I have no interest in Flew's past, so I skipped to start at Chapter 4 where he laid the cards on the table. He saw three important scientific spotlights that point to God:
The first is the fact that nature obeys laws. The second is the dimension of life, of intelligently organized and purpose-driven beings, which arose from matter. The third is the very existence of nature.
I don't claim myself to be a philosopher, but I do understand that philosopher thinks deep and looks at things from multiple view points to try to draw a reasoned conclusion. However, with the cards laid as such, I saw an immediate problem.
Let me just deal with the first "card" in this post.
Laws, in this case, refers to the physical laws, e.g. theory of relativity, energy and mass conservation and so on. We must understand that these "laws" represent our human collective understanding of the Universe around us. Nobody writes the laws and then get nature to "fit into the laws". Human observes, from the chaos around us, we apply reasoning and logic, to explain repetitive occurrences of events. There are events which cannot be verifiably repeated and such events do not fall into the science realm. As such, no wonder nature obeys laws BECAUSE the laws are the ways we describe the nature.
In Chapter 5, Flew continued his flawed argument asking the question who wrote the laws.
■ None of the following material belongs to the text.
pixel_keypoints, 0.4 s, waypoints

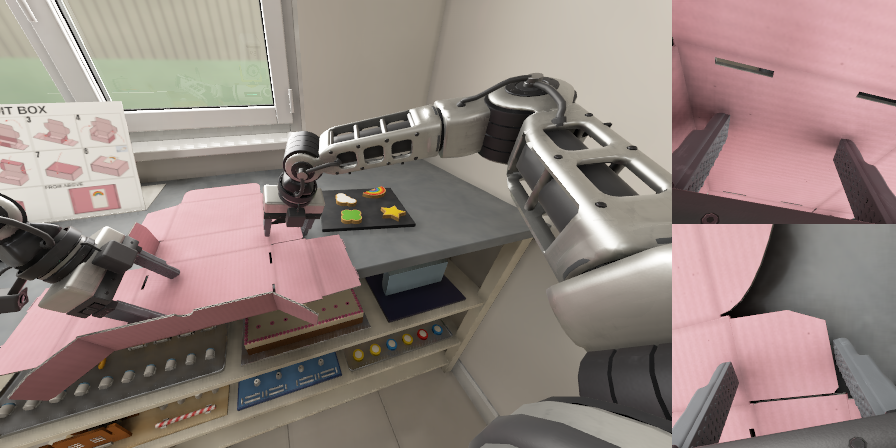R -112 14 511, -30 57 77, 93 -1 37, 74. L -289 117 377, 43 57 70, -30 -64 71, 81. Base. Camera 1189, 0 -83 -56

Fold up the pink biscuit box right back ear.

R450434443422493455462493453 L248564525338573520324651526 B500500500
Yes, many physical laws are beautifully symmetric when expressed in the mathematical equations, sometime is also simple beyond belief. However, mathematical formulae are shorthands. For the uninitiated, each of the symbols in the formulae can take books just to explain. For the physicists and mathematicians, the symmetry expresses the "regularity" or the consistencies of repetitive events. The simplicity on the other hand reflects the deep levels of abstraction the mathematics as a tool has. Combined, that represents the expressiveness of the tools we human used to describe the regularity of the Universe.
Taking the hint from Flew, a more philosophically worthwhile question may be "why nature exhibits consistency and hence we can observe and create laws to explain/predict similar events". But asking the "why" question is dumb, as explained by Richard Dawkins. Purpose, as the question behind the why questions, is a human mind construct. We constantly need to simplify all the chaotic happenings around us and our minds organise them into causal relationships, evolutionarily that help us prepare to respond to potentially deadly events.
I'll respond to the next two "cards" after I read the corresponding chapters.